AI is only okay at architecture. For the big calls — MVVM boundaries, how to share code between the GUI and CLI, how to model per-site PHP overrides — I had to do the thinking. If I asked the AI, it would happily hand me three plausible designs; it would not tell me which one I'd regret in three months. Those calls were mine. And honestly, that's how it should be.

AI is genuinely useful against obscure system APIs, but you have to supervise it. Security.framework, launchctl, sudoers, dnsmasq, code signing — the AI sped me up in every one of those. But I caught real mistakes every time. You have to treat it as an informed collaborator, not an oracle. That shift in mindset is everything.

Writing things down helps the AI help you. The CLAUDE.md in the repo, the design system doc, the PHP extensions notes — I didn't write those just for humans. I wrote them for the next AI session. Feeding explicit context back into the loop is the single highest-leverage habit I picked up on this project. If you're not doing it, start.

Swift is a genuinely pleasant language to live in.
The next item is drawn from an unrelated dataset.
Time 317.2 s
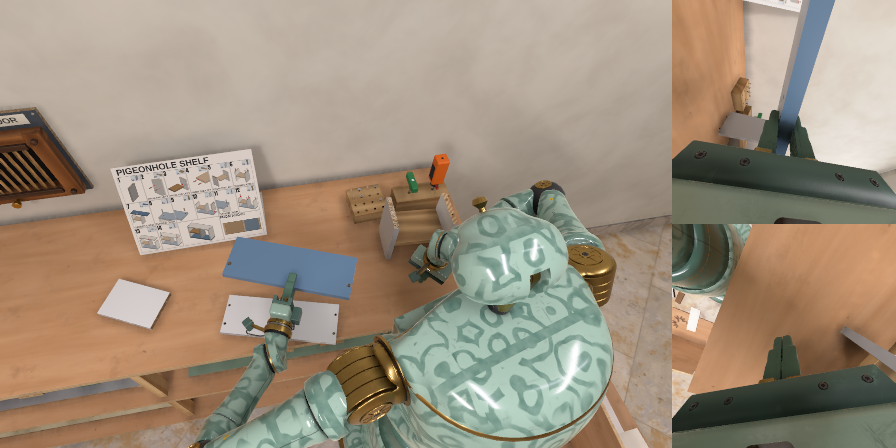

I knew that in theory. I didn't know it in my fingers until now.

What's Next

Alpage runs on my machine every day. That was the bar I wanted to hit. There's a Sparkle auto-updater wired up, the Valet compatibility layer for anyone who wants to migrate, and a CLI that does everything the GUI does. From here, the work is mostly sharpening — more drivers, better onboarding, better diagnostics when a background service dies.
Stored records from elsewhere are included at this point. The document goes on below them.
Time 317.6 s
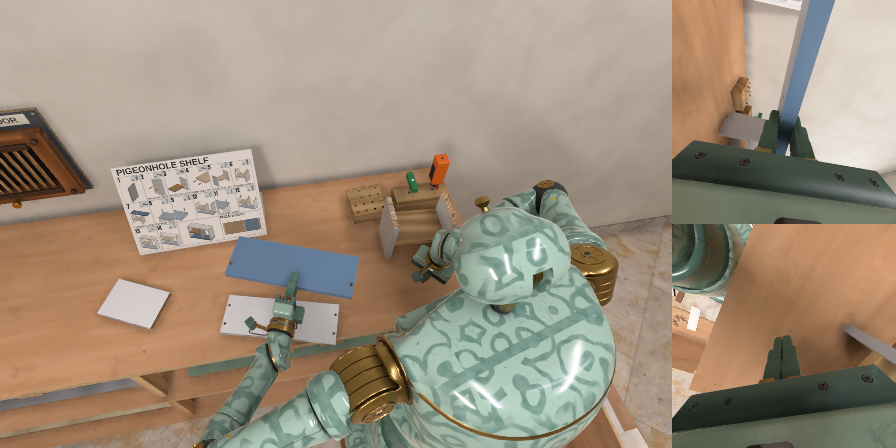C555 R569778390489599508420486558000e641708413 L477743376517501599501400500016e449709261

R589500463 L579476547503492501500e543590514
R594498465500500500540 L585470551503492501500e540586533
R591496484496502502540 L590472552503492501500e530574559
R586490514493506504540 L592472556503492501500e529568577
But the two questions I started with? I think I have my answers. Yes, you can go surprisingly far in pure native Swift on a project this size, without reaching for cross-platform frameworks or web wrappers. And yes, AI is a real collaborator for serious work — not magic, not a replacement for understanding, but honestly the most useful engineering tool I've added to my workflow in years.

Alpage is the evidence. The calm menu bar icon and the .test sites that just work — that's the product. The codebase behind them is, for me, the actual result.